[RFC] Relax the canonical order checking of arch string for -march option

kito-cheng commented 3 years ago

Changes

2021/06/03
- Add an new option d.
  
  The ISA spec has specify the ISA extension could be describe the arch string, and toolchain are using this way to control the code gen, and currently toolchain are following the order describe by the ISA spec, and emit error if order is wrong.

However we have bunch of sub-extension from several ISA extension now, zv, zb, zk, zp, zf and zi, and there is x, s and zxm* extensions, the order rule is also little bit different:

Order between z, s, h, zxm and x are: z -> s -> h -> zxm -> x
Order rule for z*: they should be ordered first by category (second letter), then alphabetically within a category
Order rule for h, s, zxm and x: ordered alphabetically.

Okay, so how to describe a arch has rv64gc, sfoo, zba, zfh, zicsr, zxmbar, xsf and xabc? The canonical order is there: rv64gc_zicsr_zfh_zba_sfoo_zxmbar_xabc_xsf. I think it's hard to write it correct without check with ISA spec.

So my proposal is relax the canonical order checking for the -march option,

And I list few possible options:

a. Relax order check for multi-letter extension, e.g. order between z, s, h, zxm and x. [1] b. Relax order check for whole arch string, including single letter extensions. [*1]

e.g. RV32MAFDI is OK

c. Don't relax order check, but emit an error to tell user the right order. d. Relax order check for whole arch string, including single letter extensions. [*1] except I, G, E.
- e.g.
- RV32IMAFD == RV32IAFDM
- RV32MAFDI is not OK.
- RV32I_ZAM # OK
- RV32IM_ZA #OK
- RV32I_ZA_M #OK
- RV32IZAM # Not OK multi-letter must start with _

*1: The ELF attribute emission still must in canonical order to simplify the parser logic, that's also keep the possibility of cache the checking result if we check that in OS or runtime in future.
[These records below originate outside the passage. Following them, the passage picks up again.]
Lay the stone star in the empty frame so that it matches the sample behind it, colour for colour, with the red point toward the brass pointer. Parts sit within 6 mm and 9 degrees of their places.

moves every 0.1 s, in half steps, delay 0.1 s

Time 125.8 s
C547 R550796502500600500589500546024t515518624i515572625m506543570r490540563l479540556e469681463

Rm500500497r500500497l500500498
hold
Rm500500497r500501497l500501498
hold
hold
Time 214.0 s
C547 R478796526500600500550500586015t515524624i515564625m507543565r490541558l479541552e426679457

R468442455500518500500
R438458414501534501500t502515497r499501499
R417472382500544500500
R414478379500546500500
luismarques commented 3 years ago

Thanks for writing down this proposal Kito. I like the idea that tools that consume human-generated input would be flexible in the order they would accept, but that they would always canonicalize the ISA string. So when a tool prints something it's always in canonical order and you can easily match that string. But why should the human have to remember that order? One possible exception that was mentioned in the LLVM RISC-V sync-up call was requiring that the i would always come first, as that's very integral to the rv32i vs rv64i distinction, but maybe that's overthinking it. (The same logic would presumably apply to g).

jim-wilson commented 3 years ago

I think the main problem is with the z and x extensions, which have unobvious orders. The single letter extensions are pretty clear about the right ordering. I'm Ok with relaxing the order check for user input for the multicharacter extensions.
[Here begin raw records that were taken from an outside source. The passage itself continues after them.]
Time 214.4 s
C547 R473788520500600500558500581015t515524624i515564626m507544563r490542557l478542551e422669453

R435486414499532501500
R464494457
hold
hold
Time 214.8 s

pz9115 commented 3 years ago

Nice idea. I often met this problem in develop and test. Since we usually use 'imafdc' in general, it's not easily always type other extensions in right sequence. Relaxing the order that not frequently is real helpful for both user and developer.

ebahapo commented 3 years ago

Option D. As it was mentioned in the GCC call, the interpretation of the string should always be after the canonical order. If anything, to future proof it. When displaying the string, wherever in the toolchain, it should always be in the canonical order, whatever the user input. Also, the shorthand extension G should preferably be displayed, instead of spelling out its components.
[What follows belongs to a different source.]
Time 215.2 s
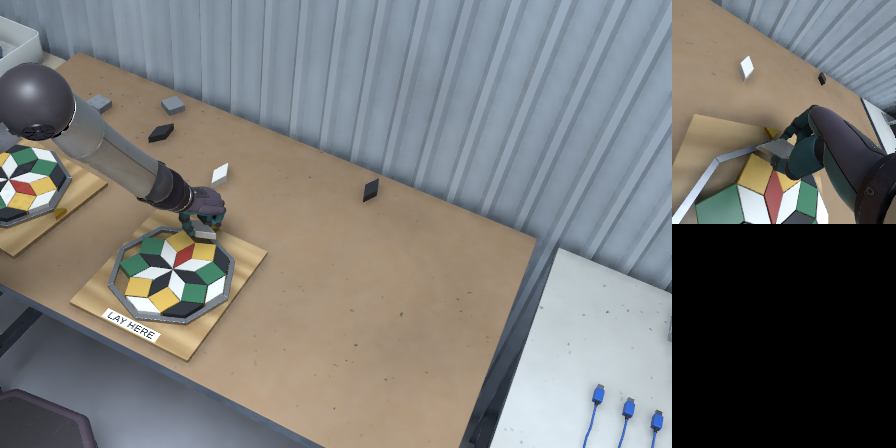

kenta2 commented 3 years ago

I support option c (Don't relax order check, but emit an error to tell user the right order). It's not just the GNU toolchain (and LLVM) that is emitting and parsing ISA strings. I've written helper scripts that help users find the right ISA string for the features they have or want, and having a specification that says There Is Only One Correct Answer makes things easier to do such tasks.

tclin914 commented 3 years ago

Option a. Does it have another option that just relaxes the order in the same multi-letter extension?

rjiejie commented 3 years ago

Option b or d both are better, it let user easy to use this 'march' option without any complex detail of SPEC and tools like GCC or LLVM is responsible for hiding the details inside.

Geng-Qi-alibaba commented 3 years ago

I prefer option d. It's is flexible and reads clearly.

jrtc27 commented 3 years ago

For: Dynamically building up arch strings is awkward (e.g. you can't take rv64gc and then append q, because the order is rv64gqc) if you're taking in user input and appending

Against: Comparing arch strings visually becomes much harder if they're not in canonical order

kito-cheng commented 3 years ago

Thanks all your feedback, sound like most people are happy to relax the canonical order checking, statistics so far:

Option	Voting
a	@jim-wilson, @tclin914 @kito-cheng
b	@rjiejie @pz9115
c	@kenta2
d	@luismarques, @ebahapo @rjiejie @Geng-Qi @pz9115

kito-cheng commented 3 years ago

@palmer-dabbelt has told me he is fine to relax the order, but we should take care about the ambiguous of interpreting the arch string, especially for the multi-letter and single-letter extension.

e.g.

rv32i_a_zm # i + zm +a, no ambiguous.
rv32i_zma # i + zm +a or i + zma?

So I think we should write down few more explicit rule, like multi-letter extension must using underline between all adjacent extension.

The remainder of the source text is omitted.